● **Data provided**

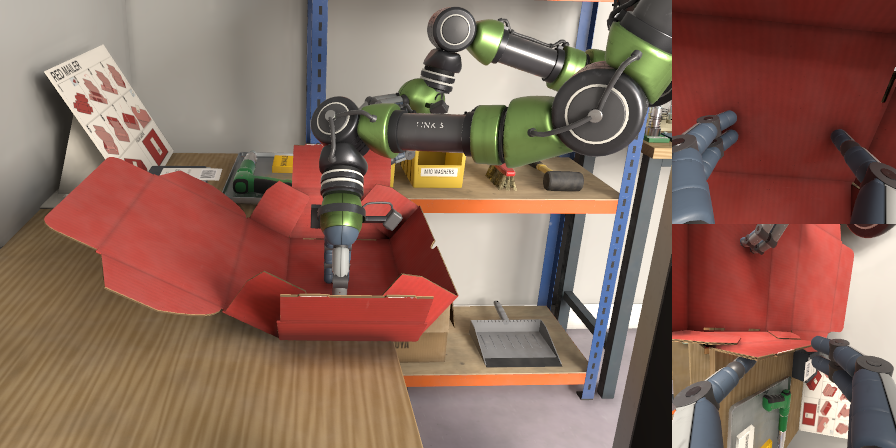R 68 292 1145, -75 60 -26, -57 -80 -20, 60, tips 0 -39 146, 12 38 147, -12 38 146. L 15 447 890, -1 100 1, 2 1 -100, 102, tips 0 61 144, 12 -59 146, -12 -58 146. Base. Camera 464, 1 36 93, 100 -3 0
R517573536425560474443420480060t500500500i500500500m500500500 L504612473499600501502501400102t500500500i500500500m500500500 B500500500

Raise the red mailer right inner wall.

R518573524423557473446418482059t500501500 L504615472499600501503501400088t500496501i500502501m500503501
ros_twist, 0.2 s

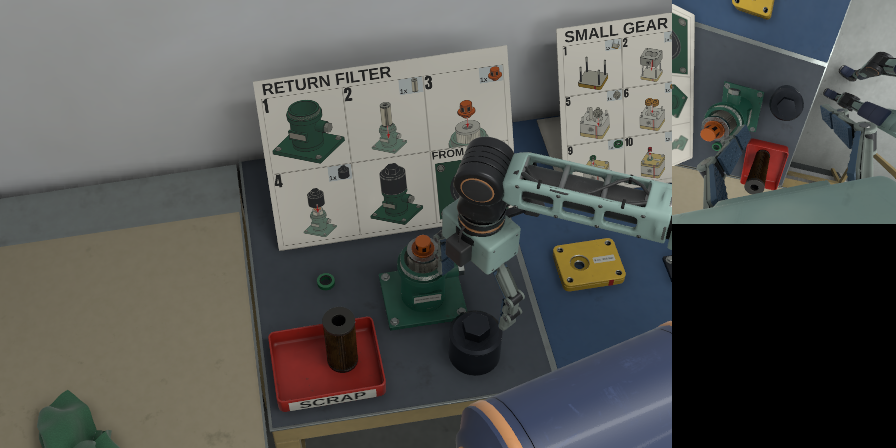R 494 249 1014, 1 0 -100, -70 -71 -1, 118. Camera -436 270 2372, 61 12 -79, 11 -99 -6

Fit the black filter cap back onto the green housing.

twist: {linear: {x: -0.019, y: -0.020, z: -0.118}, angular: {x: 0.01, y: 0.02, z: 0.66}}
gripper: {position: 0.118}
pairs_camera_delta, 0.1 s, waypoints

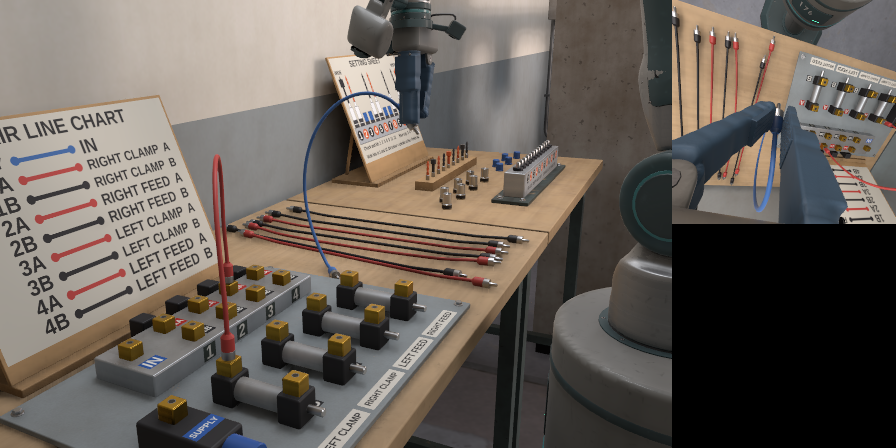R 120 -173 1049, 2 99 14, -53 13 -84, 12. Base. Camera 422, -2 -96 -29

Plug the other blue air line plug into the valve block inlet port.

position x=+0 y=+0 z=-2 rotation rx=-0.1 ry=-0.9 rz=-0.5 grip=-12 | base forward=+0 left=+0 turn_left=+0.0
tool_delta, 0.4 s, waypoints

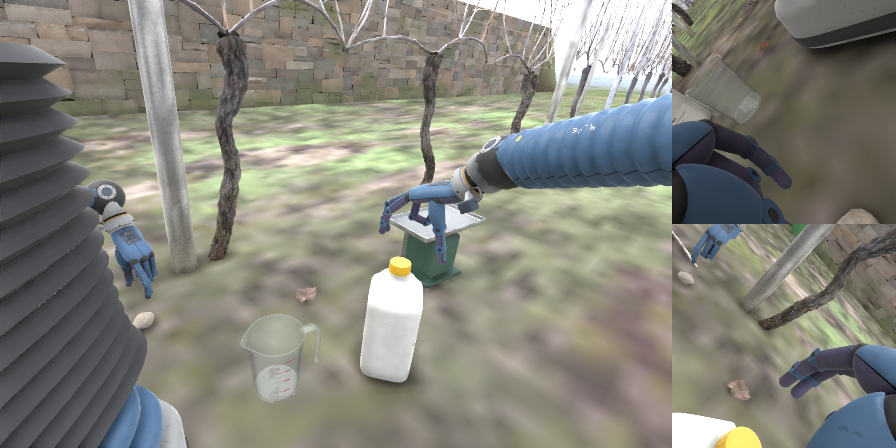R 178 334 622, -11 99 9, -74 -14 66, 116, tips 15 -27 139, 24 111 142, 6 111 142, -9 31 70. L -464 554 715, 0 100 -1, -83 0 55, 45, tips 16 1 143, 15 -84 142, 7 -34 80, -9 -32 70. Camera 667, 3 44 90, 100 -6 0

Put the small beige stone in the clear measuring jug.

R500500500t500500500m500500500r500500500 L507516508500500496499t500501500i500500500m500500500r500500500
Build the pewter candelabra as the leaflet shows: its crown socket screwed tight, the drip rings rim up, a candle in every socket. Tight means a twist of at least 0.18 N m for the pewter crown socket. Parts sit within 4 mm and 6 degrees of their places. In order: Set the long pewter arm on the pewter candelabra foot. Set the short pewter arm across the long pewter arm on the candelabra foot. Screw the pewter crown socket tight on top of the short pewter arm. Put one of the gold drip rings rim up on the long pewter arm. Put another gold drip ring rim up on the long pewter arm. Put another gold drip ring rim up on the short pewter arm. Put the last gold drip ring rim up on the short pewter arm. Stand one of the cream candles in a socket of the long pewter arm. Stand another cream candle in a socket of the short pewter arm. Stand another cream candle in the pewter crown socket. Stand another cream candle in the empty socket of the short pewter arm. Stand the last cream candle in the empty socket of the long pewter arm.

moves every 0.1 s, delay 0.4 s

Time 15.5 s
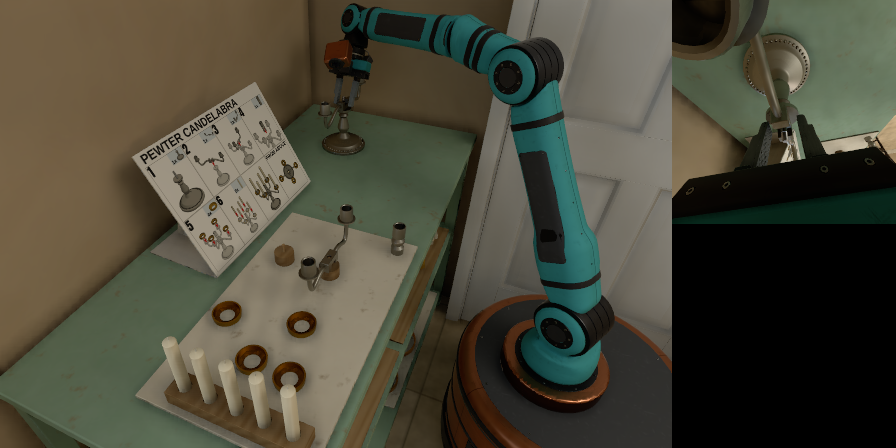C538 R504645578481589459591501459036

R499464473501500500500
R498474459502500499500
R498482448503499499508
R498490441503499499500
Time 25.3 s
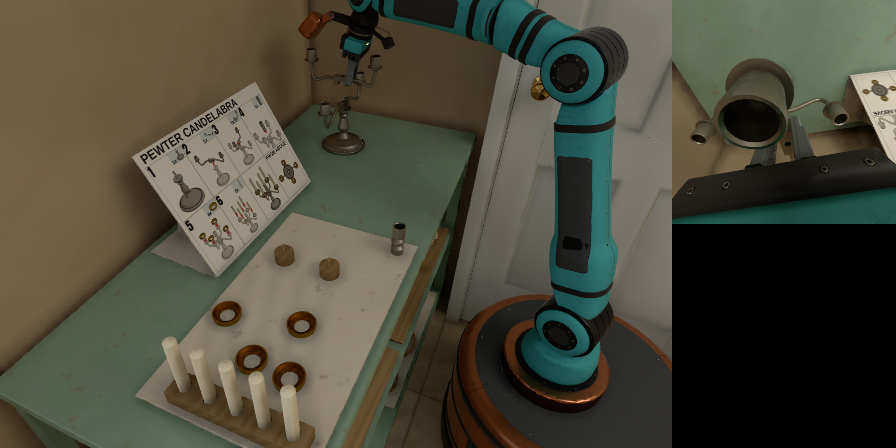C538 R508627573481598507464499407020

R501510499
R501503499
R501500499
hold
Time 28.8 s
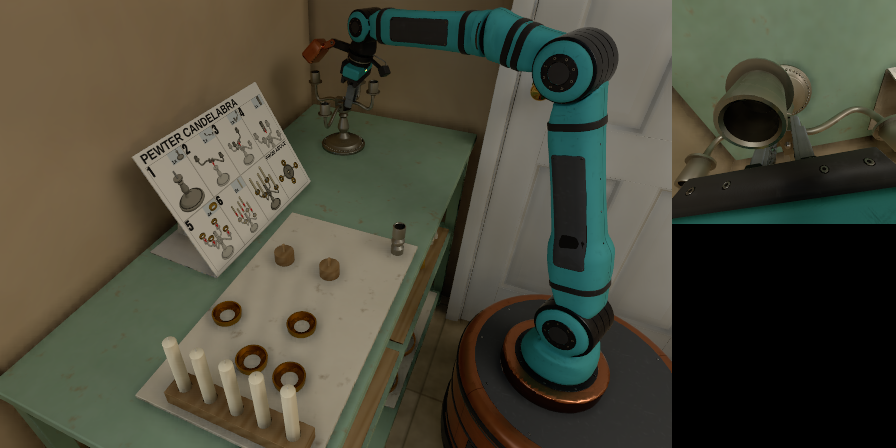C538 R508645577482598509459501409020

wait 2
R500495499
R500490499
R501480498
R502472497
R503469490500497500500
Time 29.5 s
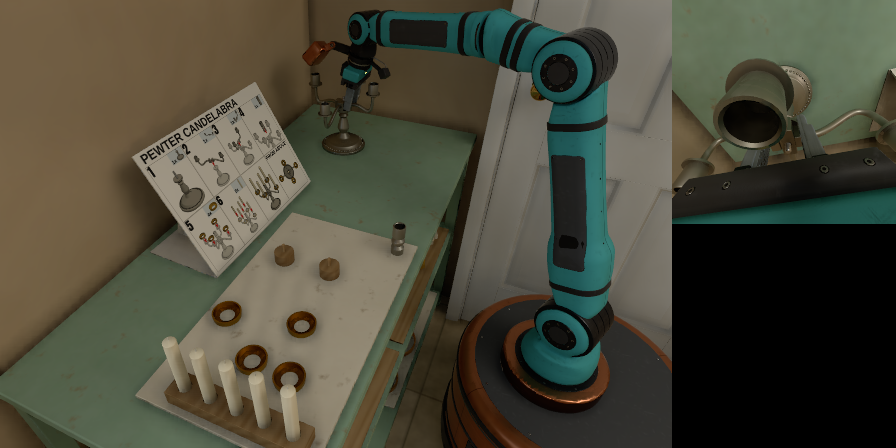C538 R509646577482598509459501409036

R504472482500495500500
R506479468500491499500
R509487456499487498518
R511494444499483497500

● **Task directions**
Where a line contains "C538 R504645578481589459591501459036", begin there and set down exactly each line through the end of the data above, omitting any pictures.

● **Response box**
C538 R504645578481589459591501459036

R499464473501500500500
R498474459502500499500
R498482448503499499508
R498490441503499499500
Time 25.3 s
C538 R508627573481598507464499407020

R501510499
R501503499
R501500499
hold
Time 28.8 s
C538 R508645577482598509459501409020

wait 2
R500495499
R500490499
R501480498
R502472497
R503469490500497500500
Time 29.5 s
C538 R509646577482598509459501409036

R504472482500495500500
R506479468500491499500
R509487456499487498518
R511494444499483497500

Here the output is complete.